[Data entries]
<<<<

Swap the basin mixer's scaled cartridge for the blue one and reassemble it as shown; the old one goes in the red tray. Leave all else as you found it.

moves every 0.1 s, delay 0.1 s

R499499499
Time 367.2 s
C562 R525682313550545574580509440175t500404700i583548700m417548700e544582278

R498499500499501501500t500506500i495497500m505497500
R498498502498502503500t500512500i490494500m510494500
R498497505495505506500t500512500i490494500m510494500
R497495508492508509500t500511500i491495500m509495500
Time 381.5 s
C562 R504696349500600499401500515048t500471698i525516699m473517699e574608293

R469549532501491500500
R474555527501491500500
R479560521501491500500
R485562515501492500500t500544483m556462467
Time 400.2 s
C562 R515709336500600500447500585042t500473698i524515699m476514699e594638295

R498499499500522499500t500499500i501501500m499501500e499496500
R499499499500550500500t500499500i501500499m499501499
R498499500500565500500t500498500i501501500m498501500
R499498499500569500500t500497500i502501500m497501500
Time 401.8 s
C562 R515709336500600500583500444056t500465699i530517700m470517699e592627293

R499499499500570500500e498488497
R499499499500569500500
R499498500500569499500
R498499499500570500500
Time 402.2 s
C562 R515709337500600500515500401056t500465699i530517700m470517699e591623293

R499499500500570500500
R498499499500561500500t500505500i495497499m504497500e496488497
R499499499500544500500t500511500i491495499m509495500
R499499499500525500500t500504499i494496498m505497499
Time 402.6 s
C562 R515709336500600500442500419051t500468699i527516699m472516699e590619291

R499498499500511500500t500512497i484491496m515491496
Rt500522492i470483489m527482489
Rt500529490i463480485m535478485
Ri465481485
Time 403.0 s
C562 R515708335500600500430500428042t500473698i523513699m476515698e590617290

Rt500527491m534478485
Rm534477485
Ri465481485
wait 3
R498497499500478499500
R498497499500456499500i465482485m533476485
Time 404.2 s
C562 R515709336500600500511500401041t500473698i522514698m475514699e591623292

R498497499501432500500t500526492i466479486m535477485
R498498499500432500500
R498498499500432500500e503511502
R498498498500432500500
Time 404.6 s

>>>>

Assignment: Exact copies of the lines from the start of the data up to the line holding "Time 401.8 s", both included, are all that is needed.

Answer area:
Swap the basin mixer's scaled cartridge for the blue one and reassemble it as shown; the old one goes in the red tray. Leave all else as you found it.

moves every 0.1 s, delay 0.1 s

R499499499
Time 367.2 s
C562 R525682313550545574580509440175t500404700i583548700m417548700e544582278

R498499500499501501500t500506500i495497500m505497500
R498498502498502503500t500512500i490494500m510494500
R498497505495505506500t500512500i490494500m510494500
R497495508492508509500t500511500i491495500m509495500
Time 381.5 s
C562 R504696349500600499401500515048t500471698i525516699m473517699e574608293

R469549532501491500500
R474555527501491500500
R479560521501491500500
R485562515501492500500t500544483m556462467
Time 400.2 s
C562 R515709336500600500447500585042t500473698i524515699m476514699e594638295

R498499499500522499500t500499500i501501500m499501500e499496500
R499499499500550500500t500499500i501500499m499501499
R498499500500565500500t500498500i501501500m498501500
R499498499500569500500t500497500i502501500m497501500
Time 401.8 s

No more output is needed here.